Around 725,000 people in the UK have an eating disorder and, in America more than 35% of people are considered obese. How have we managed to create a culture where people have so many body issues? Many say that the media is to blame; if people are looking for body images to aspire to it’s pretty difficult to live up to something which has been airbrushed and digitally enhanced. Essentially you are on a hiding to nothing right from the start – if you try change your body to copy an image which is not even real your self-esteem is bound to suffer. So why not just make the best of what you’ve got and be happy with that? It would make life so much easier.

 If you’re carrying a few extra pounds you might have got the idea in your head that you can’t go out and exercise because people will laugh or tease you – so what? What does it say about them? People’s negative comments usually stem from their own insecurities; how many people will make nasty comments about another person when they’re on their own? Very few, usually its one person in a group who will say something in attempt to get recognition from the others. The only reason they do that is that they don’t believe in their own self-worth i.e. they don’t feel that giving information about themselves will be of interest to their ‘friends’ so they look for someone else to target and deflect attention. Ridicule of another person never comes from a good place. Rudeness

If you’re happy with yourself and the way that you look no words will ever be able to hurt you; if you’re not happy with the way that you look there are things you can do to change that so don’t give up and, if you fall, get up and try again because it will all come together in the end.

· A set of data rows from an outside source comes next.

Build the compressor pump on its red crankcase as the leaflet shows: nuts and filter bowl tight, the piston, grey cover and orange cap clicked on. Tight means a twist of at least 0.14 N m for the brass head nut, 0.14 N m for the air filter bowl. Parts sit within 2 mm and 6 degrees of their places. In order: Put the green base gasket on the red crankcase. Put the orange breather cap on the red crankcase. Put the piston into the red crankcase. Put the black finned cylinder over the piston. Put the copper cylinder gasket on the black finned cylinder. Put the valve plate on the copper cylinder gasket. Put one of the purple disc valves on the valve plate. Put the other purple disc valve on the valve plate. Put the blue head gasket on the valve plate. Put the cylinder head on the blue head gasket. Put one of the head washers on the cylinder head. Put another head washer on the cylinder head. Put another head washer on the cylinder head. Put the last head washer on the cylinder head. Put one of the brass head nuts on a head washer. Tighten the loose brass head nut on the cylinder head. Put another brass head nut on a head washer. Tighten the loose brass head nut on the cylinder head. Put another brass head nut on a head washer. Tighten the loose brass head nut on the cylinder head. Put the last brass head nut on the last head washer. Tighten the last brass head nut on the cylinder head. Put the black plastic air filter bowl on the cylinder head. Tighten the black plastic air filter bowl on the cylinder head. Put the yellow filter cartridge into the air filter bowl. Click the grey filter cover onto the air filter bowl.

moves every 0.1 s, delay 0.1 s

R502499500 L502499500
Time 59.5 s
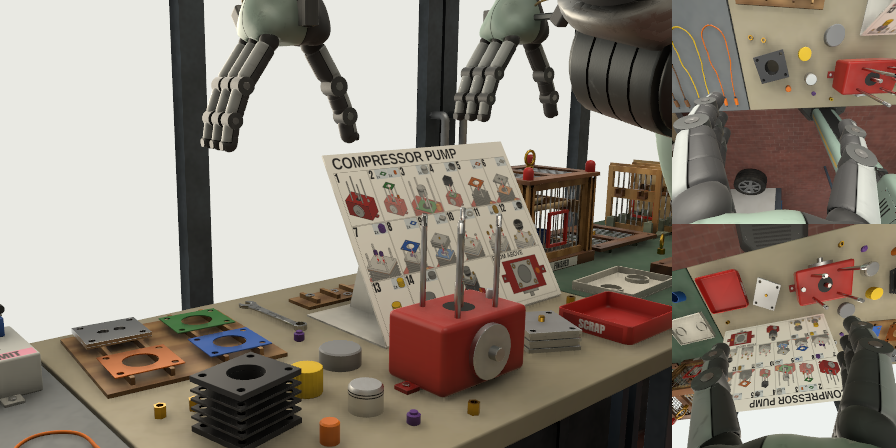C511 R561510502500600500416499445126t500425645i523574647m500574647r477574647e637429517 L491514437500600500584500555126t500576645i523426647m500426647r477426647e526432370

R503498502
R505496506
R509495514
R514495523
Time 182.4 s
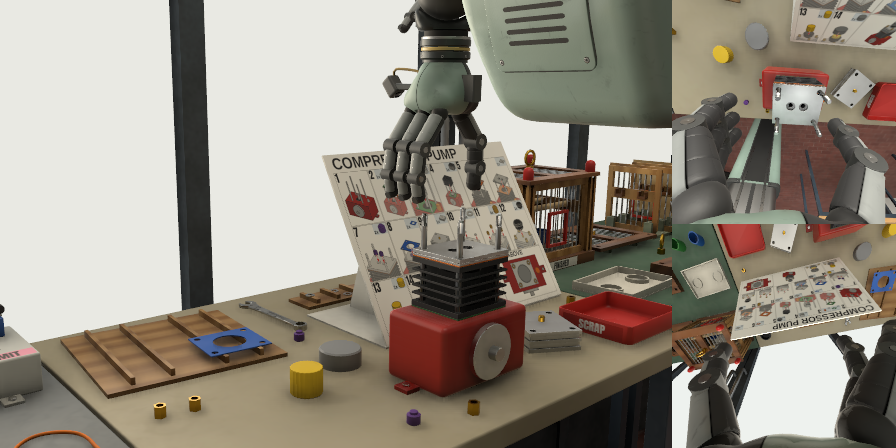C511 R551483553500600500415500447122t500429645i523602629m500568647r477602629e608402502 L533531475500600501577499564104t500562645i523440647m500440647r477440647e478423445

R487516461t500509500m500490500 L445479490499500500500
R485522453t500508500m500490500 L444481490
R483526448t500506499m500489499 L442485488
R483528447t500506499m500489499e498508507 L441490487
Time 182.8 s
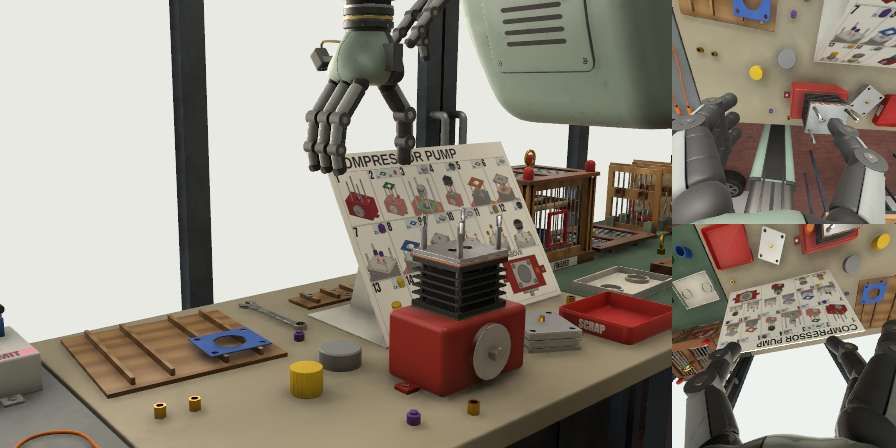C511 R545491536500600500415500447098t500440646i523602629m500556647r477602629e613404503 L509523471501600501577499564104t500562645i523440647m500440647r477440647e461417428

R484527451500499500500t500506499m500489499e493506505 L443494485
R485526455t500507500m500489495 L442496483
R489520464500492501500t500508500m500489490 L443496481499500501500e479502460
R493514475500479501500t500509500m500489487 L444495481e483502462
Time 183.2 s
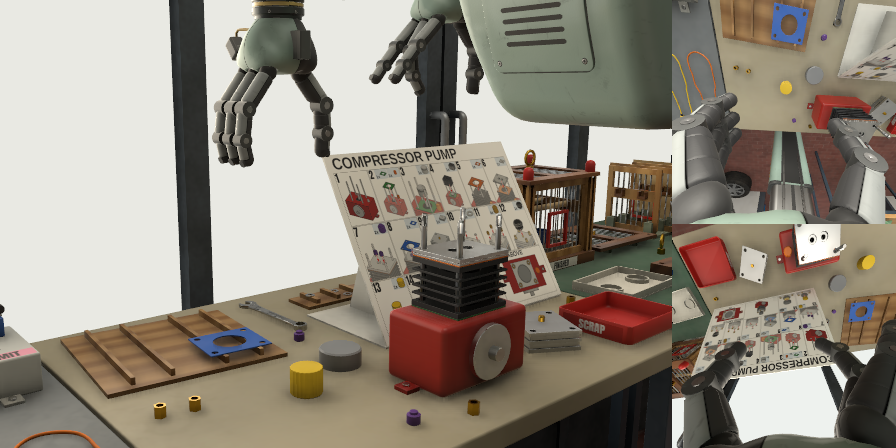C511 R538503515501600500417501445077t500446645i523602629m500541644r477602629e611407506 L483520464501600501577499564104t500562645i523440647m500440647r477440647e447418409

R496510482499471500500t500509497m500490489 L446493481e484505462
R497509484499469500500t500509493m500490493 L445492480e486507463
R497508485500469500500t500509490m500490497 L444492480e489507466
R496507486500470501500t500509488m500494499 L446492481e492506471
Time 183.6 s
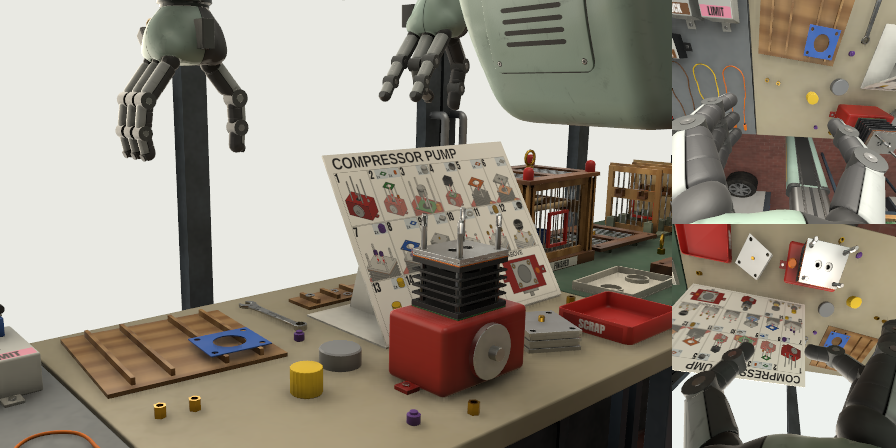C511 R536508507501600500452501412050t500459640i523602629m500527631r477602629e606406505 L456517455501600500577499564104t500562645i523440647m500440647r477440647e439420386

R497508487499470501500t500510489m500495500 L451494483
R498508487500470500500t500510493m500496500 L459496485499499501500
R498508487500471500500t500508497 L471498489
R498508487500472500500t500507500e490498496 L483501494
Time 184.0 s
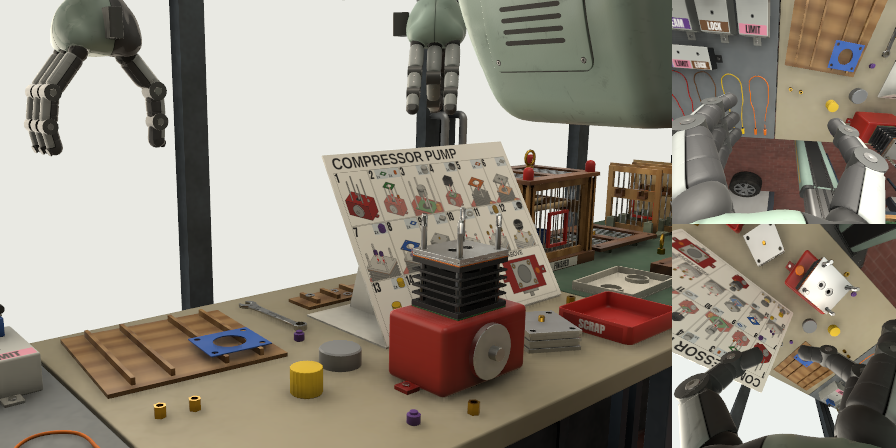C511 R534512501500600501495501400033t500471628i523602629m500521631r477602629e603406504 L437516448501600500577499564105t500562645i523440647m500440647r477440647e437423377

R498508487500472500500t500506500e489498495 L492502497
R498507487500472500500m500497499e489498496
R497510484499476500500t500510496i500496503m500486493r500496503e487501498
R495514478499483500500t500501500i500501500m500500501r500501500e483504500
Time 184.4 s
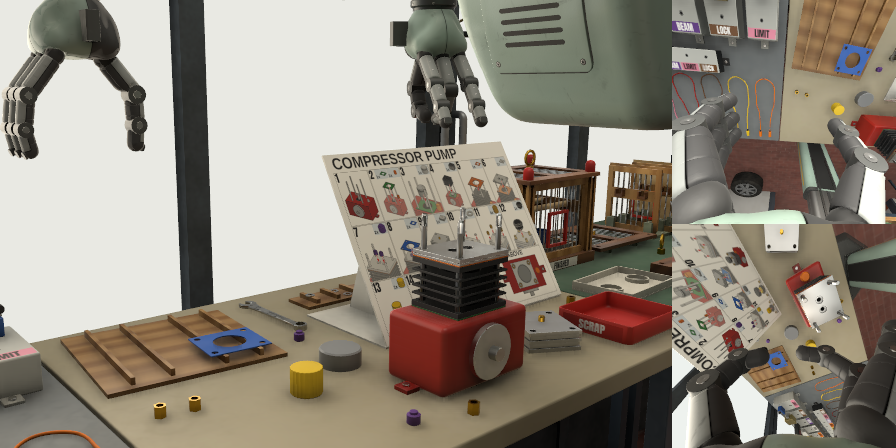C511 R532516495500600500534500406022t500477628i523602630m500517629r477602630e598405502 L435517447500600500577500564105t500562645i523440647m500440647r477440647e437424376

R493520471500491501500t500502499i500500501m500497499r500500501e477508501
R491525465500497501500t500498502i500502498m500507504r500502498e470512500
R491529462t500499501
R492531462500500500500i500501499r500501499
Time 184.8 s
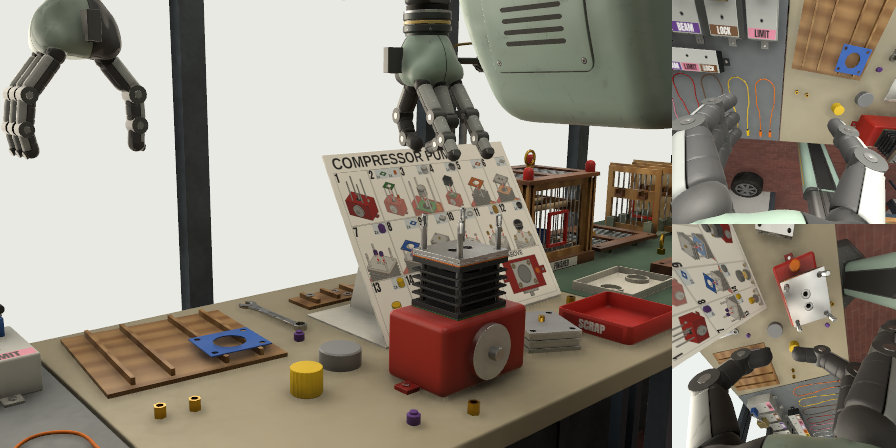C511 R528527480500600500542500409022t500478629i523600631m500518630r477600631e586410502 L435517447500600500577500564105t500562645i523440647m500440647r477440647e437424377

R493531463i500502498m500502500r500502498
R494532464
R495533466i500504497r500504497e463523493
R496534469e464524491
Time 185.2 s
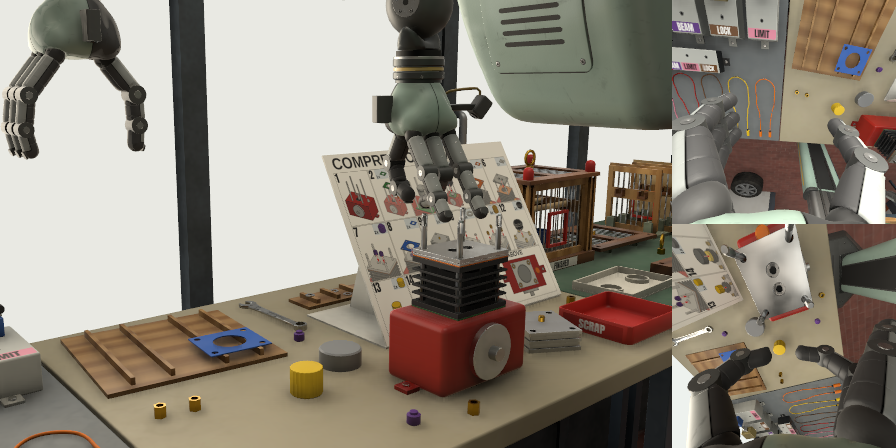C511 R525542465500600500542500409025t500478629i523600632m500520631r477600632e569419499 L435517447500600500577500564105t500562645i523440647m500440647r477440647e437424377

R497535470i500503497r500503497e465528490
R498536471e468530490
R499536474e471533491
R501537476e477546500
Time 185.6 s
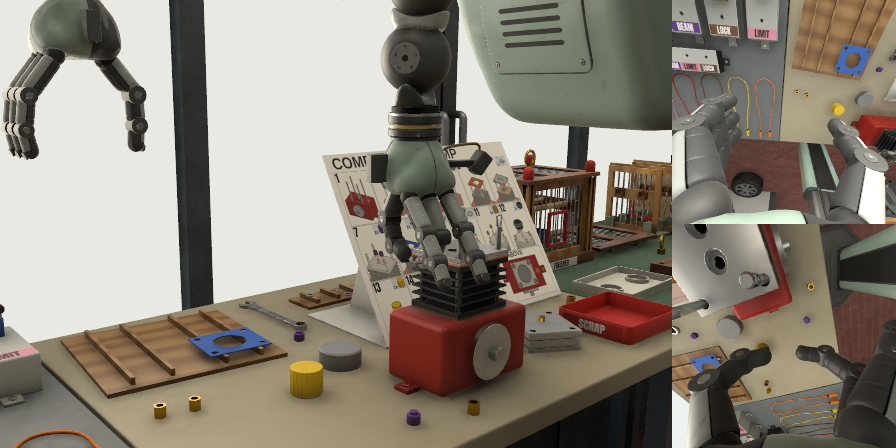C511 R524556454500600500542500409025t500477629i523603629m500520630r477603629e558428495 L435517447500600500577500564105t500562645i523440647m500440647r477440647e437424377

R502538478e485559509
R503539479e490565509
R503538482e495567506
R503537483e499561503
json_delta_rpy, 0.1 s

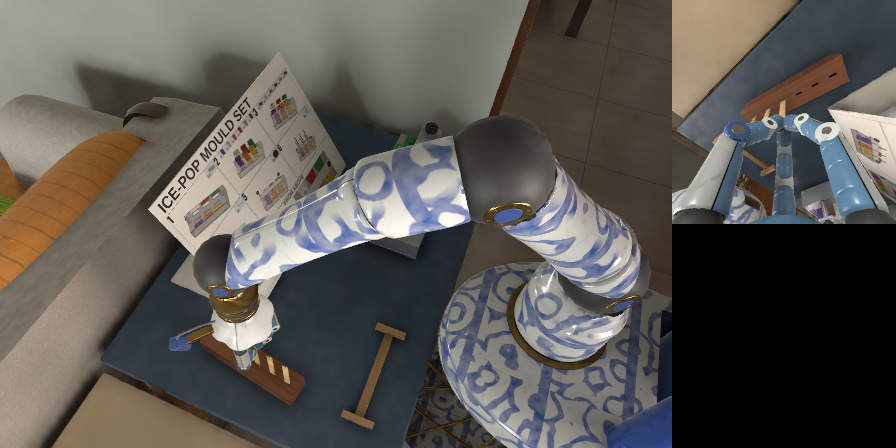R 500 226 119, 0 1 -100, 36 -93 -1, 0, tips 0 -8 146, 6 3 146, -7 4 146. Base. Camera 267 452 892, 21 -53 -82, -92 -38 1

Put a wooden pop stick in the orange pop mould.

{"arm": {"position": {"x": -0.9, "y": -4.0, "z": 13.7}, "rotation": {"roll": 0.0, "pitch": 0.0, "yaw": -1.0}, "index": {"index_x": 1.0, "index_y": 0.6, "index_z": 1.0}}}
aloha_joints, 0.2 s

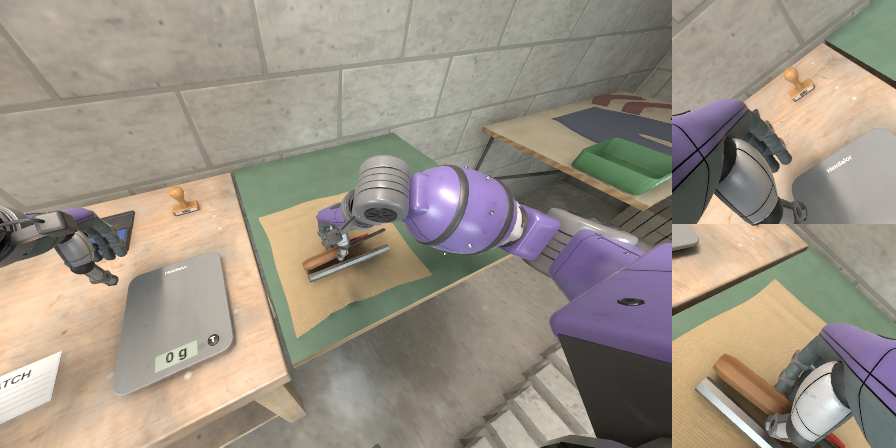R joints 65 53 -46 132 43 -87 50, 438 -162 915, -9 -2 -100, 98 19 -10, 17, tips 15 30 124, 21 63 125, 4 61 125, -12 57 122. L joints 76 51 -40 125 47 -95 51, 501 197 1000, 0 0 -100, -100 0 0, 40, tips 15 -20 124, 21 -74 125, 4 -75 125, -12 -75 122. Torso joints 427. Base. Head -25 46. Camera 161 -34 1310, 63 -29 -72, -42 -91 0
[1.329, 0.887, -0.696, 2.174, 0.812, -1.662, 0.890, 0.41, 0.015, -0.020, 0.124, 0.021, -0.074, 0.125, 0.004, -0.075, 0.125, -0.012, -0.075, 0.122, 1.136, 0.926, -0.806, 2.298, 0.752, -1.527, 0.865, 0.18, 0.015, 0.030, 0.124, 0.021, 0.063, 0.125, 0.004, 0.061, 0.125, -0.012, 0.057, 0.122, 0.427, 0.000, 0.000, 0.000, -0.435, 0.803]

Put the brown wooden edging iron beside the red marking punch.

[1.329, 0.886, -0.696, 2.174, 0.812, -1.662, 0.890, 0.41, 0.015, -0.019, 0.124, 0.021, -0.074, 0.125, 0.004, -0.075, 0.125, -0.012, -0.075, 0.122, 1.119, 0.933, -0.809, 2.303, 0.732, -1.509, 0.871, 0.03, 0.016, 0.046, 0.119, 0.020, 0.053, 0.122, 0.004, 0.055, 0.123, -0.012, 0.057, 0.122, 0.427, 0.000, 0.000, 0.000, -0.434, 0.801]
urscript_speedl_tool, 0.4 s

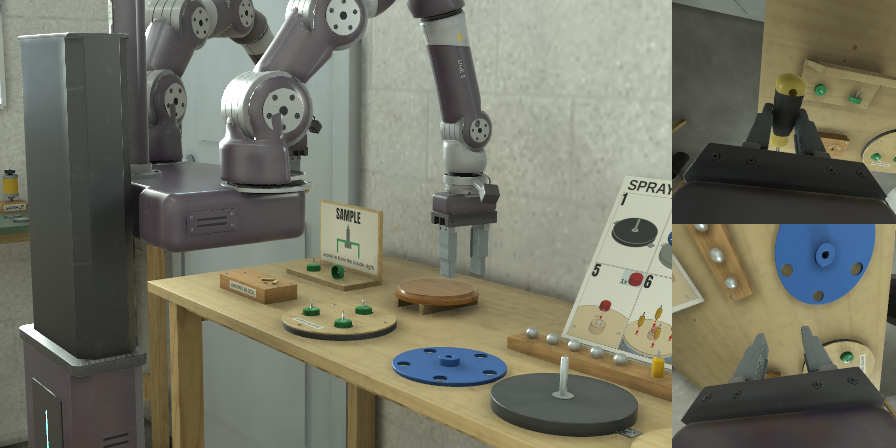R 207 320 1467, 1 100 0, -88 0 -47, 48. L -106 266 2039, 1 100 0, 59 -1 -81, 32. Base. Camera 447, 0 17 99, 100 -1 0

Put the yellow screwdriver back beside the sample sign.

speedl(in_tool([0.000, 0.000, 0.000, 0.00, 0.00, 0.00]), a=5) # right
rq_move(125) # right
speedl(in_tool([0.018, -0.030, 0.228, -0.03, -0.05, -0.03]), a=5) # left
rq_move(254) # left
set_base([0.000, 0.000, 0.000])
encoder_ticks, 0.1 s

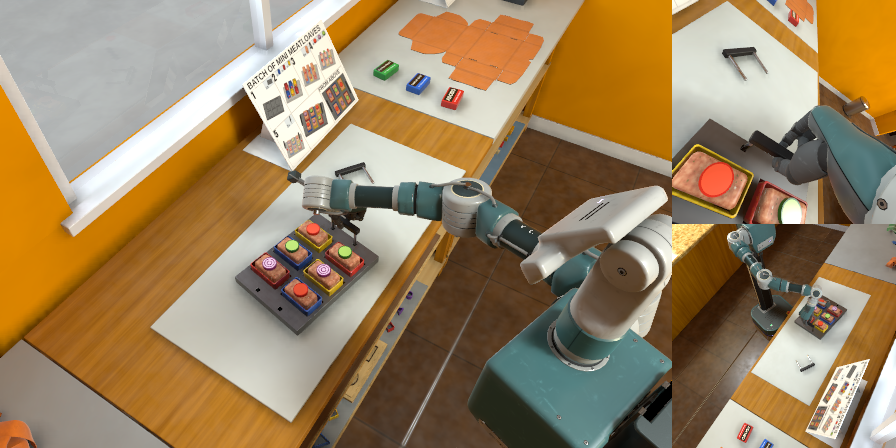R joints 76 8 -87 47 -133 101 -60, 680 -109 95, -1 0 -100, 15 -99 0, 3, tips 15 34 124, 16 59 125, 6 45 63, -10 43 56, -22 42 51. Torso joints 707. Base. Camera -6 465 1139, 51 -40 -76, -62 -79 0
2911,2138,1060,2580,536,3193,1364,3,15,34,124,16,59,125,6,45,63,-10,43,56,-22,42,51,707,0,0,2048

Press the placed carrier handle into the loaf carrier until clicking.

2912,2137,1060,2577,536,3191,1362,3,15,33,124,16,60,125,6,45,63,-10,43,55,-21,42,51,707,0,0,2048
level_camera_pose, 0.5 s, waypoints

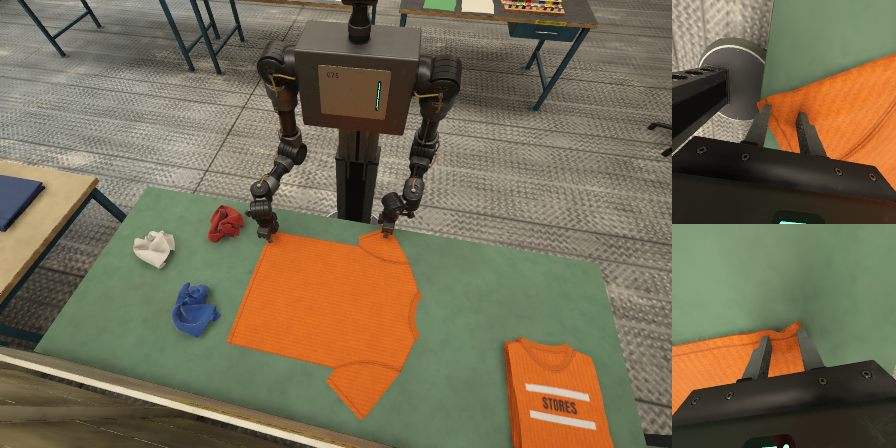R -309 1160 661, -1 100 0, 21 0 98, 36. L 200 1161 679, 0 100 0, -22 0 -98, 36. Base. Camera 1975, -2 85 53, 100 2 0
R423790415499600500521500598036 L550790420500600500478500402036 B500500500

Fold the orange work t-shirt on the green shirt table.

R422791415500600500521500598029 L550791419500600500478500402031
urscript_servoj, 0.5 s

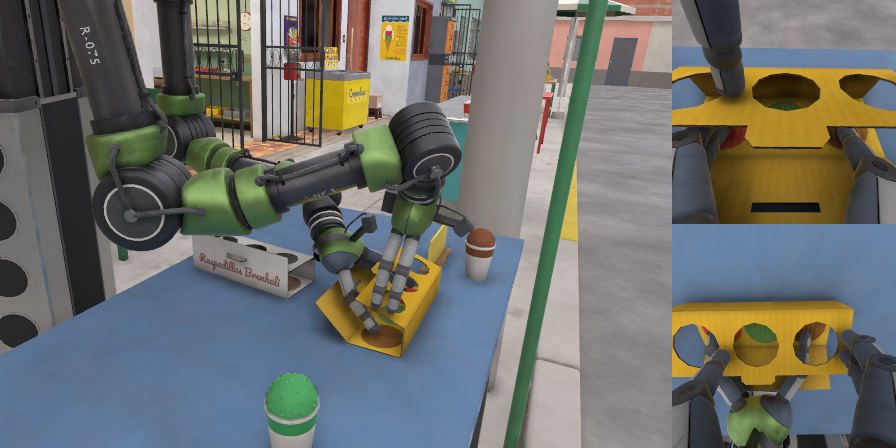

If you’ve decided that you want to change something about your body look at exercise types which are going to be low impact such as swimming, walking or yoga as you will have less risk of injury and you will see noticeable improvements in a relatively short space of time which will give you the encouragement you need to continue. If your aim at the start is to run 26 miles it will be easy to feel defeated and there will be a bigger chance that you’ll give up; if your aim is to walk a mile and you achieve it after 2 weeks how amazing will that feel? You’ll have a great sense of achievement and then will want to push on to the next mile and the next. As with anyone who has taken the decision to up their exercise, you will begin to feel so much better about yourself that you will undoubtedly want to make other important life style changes. Before you know it, you will have a whole new wonderful you!

Everyone should be allowed to make decisions about their health and their body without interference and, if they are happy with the results – super! The ultimate that we can achieve in life is to wake up every day smiling and without a care in the world, secure in the knowledge that we are exactly as we want to be. Thin, fat, old, young, tall or short – we are all truly beautiful when we smile.